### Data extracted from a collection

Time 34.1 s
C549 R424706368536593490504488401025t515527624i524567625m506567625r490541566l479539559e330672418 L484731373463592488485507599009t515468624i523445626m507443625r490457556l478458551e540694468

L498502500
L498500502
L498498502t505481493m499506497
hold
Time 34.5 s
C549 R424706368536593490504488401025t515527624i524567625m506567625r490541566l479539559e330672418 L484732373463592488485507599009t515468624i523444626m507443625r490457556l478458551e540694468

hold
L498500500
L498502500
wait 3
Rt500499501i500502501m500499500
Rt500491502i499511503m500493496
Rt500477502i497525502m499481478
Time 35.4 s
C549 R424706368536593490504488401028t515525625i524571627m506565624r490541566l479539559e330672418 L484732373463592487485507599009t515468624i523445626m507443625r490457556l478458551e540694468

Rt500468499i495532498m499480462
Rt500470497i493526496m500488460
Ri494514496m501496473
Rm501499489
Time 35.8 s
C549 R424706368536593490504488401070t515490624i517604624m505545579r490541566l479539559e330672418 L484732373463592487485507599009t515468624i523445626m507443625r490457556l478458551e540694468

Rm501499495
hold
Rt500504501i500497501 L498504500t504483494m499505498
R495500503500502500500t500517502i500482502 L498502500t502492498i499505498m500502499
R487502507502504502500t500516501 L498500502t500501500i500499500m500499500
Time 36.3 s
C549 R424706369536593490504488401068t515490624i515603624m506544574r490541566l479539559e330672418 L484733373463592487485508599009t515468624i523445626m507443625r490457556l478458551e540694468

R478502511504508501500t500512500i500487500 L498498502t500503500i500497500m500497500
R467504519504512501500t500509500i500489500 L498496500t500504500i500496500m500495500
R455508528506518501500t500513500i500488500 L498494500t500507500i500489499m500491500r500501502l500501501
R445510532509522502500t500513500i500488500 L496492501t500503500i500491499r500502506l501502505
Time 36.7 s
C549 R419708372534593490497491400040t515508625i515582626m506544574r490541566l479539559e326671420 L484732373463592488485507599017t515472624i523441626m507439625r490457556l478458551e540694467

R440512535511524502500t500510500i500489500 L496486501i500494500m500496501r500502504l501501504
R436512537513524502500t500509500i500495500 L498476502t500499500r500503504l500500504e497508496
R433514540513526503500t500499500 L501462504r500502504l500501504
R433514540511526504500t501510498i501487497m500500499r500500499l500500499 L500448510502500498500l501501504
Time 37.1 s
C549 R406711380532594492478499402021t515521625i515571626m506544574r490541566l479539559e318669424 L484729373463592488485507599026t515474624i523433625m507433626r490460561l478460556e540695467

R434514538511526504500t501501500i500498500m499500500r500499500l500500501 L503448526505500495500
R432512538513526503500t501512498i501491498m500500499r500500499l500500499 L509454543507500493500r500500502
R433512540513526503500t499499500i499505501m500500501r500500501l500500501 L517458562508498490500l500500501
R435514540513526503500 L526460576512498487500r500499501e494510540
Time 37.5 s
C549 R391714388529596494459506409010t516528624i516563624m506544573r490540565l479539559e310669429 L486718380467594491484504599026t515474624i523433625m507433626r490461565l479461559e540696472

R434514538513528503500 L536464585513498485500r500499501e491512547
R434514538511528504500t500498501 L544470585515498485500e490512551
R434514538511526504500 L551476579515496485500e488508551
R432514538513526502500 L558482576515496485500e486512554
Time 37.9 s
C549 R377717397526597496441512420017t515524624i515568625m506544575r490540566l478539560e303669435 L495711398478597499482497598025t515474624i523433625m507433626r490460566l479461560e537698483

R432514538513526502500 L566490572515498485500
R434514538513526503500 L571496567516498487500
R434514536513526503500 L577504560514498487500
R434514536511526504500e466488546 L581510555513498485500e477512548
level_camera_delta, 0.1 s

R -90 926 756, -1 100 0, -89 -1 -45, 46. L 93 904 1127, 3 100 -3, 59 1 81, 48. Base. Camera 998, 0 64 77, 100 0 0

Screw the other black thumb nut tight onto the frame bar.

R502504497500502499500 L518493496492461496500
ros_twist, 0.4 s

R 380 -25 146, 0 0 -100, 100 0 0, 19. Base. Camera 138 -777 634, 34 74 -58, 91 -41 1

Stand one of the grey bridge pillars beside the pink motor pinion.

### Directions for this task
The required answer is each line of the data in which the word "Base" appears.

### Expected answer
R -90 926 756, -1 100 0, -89 -1 -45, 46. L 93 904 1127, 3 100 -3, 59 1 81, 48. Base. Camera 998, 0 64 77, 100 0 0
R 380 -25 146, 0 0 -100, 100 0 0, 19. Base. Camera 138 -777 634, 34 74 -58, 91 -41 1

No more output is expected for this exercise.